Biobanks may collect samples from multiple locations and process them in different laboratories. This raises issues of data integration, for which GS has developed bespoke methods to automate collection of phenotypic data to complement other IT systems. This allows the development of a linkage and integration mechanism which gives researchers access to sensitive data held in a dispersed model, aliased to ensure anonymity. Key to this system are the Volunteer Management Service (VMS) and the Appointments Service (APS), developed by the University of Dundee (Dundee, UK). The former manages volunteer identity and contact management, while the latter manages clinic appointment identity. The University of Edinburgh (Edinburgh, UK) GS team has developed a complementary set of flexible, phenotype collection modalities that allow reliable data collection throughout the interaction of a research participant with the data acquisition process (fig. 1⇓). This system integrates with the VMS/APS, maintaining anonymity while providing researchers with transient identifier data, to ensure validity. Anonymity is preserved by using unique sample IDs for each participant: GS labels contain sample IDs in human-readable and barcode format, and are used on all tubes and paperwork linked to the participant, including cryotags suitable for freezing. When received in the laboratory, sample barcodes can be scanned directly into sample inventory software, reducing user input error.
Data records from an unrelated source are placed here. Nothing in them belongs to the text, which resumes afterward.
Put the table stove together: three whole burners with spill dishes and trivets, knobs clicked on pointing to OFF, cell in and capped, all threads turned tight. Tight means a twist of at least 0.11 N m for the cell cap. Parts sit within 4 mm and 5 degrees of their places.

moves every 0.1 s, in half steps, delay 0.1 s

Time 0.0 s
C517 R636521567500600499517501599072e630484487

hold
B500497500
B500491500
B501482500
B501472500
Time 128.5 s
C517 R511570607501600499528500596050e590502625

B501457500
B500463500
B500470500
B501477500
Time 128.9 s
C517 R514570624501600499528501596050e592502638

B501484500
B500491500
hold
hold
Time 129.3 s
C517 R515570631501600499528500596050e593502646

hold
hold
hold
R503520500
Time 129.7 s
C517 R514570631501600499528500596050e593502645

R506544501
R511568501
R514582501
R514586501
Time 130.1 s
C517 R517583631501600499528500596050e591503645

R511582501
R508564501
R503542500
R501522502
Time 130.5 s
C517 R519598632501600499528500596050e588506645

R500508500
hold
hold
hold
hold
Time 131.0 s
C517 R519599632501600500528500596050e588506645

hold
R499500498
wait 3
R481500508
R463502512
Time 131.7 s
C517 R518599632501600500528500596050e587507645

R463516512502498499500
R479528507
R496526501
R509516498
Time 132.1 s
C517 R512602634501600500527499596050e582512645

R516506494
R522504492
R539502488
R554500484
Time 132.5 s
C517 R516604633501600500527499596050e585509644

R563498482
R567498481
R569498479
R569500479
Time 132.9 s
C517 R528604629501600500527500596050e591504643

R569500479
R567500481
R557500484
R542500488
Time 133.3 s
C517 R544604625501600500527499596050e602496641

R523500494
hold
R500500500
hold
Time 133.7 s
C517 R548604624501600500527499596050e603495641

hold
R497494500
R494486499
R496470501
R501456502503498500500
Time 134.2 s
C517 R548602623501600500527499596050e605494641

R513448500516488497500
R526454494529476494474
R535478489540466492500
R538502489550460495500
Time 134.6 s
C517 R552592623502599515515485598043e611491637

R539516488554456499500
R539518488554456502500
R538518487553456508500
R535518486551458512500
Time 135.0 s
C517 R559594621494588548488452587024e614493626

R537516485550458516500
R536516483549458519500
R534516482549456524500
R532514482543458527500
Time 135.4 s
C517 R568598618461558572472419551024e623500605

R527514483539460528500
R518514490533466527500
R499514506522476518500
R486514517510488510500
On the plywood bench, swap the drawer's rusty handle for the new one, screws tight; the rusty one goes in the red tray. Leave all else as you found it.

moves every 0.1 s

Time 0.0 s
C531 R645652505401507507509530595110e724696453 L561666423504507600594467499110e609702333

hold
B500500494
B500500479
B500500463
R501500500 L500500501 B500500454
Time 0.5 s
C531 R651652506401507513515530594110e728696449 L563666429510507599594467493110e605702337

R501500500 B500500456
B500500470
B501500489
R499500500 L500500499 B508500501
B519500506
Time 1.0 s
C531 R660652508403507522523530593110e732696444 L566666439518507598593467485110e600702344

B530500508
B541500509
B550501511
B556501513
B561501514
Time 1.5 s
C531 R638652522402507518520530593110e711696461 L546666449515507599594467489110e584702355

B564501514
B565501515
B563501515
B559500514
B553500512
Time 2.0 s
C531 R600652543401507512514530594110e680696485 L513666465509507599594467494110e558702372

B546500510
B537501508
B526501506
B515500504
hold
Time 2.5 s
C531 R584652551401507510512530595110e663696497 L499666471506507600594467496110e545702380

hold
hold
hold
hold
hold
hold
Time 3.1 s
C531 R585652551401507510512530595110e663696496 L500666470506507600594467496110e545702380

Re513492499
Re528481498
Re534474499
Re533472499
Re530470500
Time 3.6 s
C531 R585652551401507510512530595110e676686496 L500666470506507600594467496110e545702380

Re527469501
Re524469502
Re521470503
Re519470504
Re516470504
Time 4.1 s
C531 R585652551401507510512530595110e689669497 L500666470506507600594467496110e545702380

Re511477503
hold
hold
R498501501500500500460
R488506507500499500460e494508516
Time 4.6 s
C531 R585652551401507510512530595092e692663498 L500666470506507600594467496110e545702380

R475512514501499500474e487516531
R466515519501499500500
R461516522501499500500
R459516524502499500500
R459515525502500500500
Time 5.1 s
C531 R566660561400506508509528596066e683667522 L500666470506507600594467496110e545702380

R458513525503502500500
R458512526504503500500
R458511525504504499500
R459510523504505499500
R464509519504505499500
LABORATORY SAMPLE MANAGEMENT
Laboratories play a pivotal role in successful implementation of genetic studies. During the process of study design based on statistical guidelines, the necessary biological samples to be collected should also be considered, along with methods of extraction and storage. Venous blood is a convenient source of DNA, but useful quantities can be obtained from the less invasive method of saliva/mouthwash 19. Serum, plasma and urine allow measurement of biochemical and proteomic phenotypes, which can enrich a genetic study. All samples have high intrinsic value, which may cause delays and increased costs if misplaced or badly stored. In GS this issue has been addressed by the implementation of a laboratory information management system (LIMS).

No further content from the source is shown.